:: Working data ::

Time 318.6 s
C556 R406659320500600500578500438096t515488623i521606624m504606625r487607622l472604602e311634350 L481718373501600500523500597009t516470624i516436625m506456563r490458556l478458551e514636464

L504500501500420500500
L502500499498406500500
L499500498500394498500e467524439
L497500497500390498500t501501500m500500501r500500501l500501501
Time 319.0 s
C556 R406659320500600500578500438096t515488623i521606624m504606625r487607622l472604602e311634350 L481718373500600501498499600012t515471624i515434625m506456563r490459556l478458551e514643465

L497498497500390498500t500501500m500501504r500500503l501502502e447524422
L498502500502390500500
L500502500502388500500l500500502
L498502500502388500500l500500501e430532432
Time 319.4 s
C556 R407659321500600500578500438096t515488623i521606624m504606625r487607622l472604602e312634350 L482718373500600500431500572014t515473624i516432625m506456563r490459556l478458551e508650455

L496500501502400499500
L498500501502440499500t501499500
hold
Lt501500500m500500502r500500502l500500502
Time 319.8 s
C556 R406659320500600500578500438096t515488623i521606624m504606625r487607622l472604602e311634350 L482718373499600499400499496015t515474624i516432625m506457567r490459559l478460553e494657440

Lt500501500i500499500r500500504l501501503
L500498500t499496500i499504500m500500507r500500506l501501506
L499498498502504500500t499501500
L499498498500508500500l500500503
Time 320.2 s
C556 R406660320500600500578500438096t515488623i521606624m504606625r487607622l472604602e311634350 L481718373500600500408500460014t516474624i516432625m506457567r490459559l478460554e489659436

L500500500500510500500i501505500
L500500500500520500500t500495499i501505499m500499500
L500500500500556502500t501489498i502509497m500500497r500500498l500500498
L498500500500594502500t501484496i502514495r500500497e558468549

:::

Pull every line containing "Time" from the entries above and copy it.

Time 318.6 s
Time 319.0 s
Time 319.4 s
Time 319.8 s
Time 320.2 s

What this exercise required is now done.